Ore 4:00, suona la sveglia. La produzione di un prodotto regionale, nelle piccole aziende inizia presto, alle prime luci dell’alba.

Le piccole realtà sono fatte di pochi lavoratori e di grandi sacrifici. Gli animali non conoscono giorno di riposo e vanno accuditi giornalmente per mantenere il loro benessere e la produzione attiva. In questo piccolo caseificio nel cuore della Puglia, che oggi prenderemo in studio, è stata fatta la scelta di produrre unicamente caciocavallo. Un formaggio stagionato a pasta filata tipico della zona, che prende la sua tipica forma ad otto per la strozzatura che si forma quando viene fatto stagionare, appeso a cavallo tra le travi di un soffitto.

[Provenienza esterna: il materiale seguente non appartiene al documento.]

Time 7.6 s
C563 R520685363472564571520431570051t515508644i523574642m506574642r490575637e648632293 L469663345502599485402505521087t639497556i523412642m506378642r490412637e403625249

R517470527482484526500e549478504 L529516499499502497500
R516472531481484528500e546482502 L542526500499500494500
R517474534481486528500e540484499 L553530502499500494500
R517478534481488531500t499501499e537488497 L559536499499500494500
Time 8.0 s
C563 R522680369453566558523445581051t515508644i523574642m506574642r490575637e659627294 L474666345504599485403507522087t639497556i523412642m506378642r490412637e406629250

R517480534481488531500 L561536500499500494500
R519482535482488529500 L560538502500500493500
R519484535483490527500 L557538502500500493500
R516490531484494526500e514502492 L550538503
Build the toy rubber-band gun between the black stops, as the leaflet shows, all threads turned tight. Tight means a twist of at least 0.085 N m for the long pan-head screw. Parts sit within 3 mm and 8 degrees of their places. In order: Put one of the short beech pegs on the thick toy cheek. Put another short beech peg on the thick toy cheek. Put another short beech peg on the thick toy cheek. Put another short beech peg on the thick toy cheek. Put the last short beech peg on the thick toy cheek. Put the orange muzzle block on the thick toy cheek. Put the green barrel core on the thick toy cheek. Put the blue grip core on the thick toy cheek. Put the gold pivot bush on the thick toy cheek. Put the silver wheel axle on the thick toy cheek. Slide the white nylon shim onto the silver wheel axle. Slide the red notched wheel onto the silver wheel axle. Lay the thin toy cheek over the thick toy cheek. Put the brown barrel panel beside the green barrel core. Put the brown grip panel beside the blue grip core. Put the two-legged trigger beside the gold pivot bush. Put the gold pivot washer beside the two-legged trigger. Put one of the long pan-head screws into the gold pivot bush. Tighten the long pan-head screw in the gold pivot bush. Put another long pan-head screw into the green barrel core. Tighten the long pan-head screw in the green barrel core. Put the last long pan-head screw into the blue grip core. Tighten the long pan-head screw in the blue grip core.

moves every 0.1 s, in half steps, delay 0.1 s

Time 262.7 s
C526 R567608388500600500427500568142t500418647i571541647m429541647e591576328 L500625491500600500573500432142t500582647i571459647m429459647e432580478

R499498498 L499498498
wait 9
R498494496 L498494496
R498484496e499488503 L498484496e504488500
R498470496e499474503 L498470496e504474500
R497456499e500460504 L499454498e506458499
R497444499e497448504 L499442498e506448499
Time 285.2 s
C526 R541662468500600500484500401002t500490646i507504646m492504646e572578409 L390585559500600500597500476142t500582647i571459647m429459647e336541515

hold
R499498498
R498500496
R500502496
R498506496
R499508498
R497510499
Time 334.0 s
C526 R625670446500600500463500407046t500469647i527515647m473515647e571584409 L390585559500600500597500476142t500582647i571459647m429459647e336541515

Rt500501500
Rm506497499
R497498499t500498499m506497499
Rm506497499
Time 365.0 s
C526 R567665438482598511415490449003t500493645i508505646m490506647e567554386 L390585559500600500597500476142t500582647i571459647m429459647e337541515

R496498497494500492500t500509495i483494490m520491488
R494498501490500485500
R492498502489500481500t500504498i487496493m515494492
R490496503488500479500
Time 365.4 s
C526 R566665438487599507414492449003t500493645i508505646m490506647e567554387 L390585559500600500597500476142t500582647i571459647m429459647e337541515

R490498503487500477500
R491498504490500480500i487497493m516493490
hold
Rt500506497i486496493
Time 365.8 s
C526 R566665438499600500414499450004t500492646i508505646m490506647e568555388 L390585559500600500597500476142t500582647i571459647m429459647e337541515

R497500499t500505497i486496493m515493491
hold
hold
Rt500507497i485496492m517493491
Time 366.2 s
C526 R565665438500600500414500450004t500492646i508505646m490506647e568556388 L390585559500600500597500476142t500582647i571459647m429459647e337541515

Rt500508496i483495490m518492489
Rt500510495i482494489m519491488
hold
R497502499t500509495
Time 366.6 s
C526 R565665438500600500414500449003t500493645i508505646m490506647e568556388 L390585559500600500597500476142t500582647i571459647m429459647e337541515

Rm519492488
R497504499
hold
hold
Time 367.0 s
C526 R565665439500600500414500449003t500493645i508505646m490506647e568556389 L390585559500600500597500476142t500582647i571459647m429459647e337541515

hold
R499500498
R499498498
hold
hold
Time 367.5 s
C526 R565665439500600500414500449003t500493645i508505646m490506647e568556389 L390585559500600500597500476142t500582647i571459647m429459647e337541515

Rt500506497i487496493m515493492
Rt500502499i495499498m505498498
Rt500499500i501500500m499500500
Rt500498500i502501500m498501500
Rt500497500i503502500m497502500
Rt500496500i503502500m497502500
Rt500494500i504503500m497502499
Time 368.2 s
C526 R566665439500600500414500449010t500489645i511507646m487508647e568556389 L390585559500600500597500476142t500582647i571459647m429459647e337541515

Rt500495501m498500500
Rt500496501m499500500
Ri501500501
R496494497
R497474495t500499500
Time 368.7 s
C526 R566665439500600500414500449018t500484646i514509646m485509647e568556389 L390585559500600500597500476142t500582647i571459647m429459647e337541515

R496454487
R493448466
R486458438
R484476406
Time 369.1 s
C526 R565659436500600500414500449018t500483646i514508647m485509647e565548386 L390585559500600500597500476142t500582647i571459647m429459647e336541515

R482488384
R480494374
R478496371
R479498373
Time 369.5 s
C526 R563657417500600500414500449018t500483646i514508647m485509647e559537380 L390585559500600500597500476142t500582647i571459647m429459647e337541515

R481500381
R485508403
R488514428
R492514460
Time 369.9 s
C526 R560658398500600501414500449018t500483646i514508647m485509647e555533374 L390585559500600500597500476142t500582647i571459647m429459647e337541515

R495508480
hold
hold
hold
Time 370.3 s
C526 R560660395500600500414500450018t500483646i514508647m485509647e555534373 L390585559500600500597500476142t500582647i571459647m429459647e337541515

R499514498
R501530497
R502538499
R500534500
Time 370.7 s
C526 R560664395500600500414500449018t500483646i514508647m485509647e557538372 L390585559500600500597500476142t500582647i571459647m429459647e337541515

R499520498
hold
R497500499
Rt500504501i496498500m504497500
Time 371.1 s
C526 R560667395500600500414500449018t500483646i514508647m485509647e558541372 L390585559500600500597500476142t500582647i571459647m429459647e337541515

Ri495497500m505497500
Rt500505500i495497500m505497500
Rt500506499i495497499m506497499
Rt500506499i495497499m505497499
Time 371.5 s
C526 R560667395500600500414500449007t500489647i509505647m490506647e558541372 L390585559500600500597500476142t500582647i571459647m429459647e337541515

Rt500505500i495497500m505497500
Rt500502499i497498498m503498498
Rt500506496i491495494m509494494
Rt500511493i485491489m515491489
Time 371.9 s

Il bestiame, che di giorno pascola libero nei campi, viene ora svegliato e spostato dal loro posto nelle stalle alla sala della mungitura, iniziando cosi la prima fase. La mungitura viene fatta in maniera meccanica per poter velocizzare il lavoro e non più in maniera manuale, in modo che il fresco latte caldo finisca direttamente nella seconda sala dove avviene la seconda parte della lavorazione. Una parte di esso viene comunque tenuto, per potersene servire in famiglia e per darlo ai vitellini che si stanno pian piano svezzando dalle madri.

Questo primo latte del mattino viene lasciato raffreddare per un’ora a temperatura ambiente ed unito al latte della mungitura serale del giorno prima, che è stato mantenuto in refrigerazione tutta la notte ad una temperatura di circa 4-5°C. La miscela di latti viene quindi avviata alla sua prima parte della trasformazione, mentre le vacche tornano libere al pascolo a cibarsi dell’erba più fresca che possono gradire per il loro gusto.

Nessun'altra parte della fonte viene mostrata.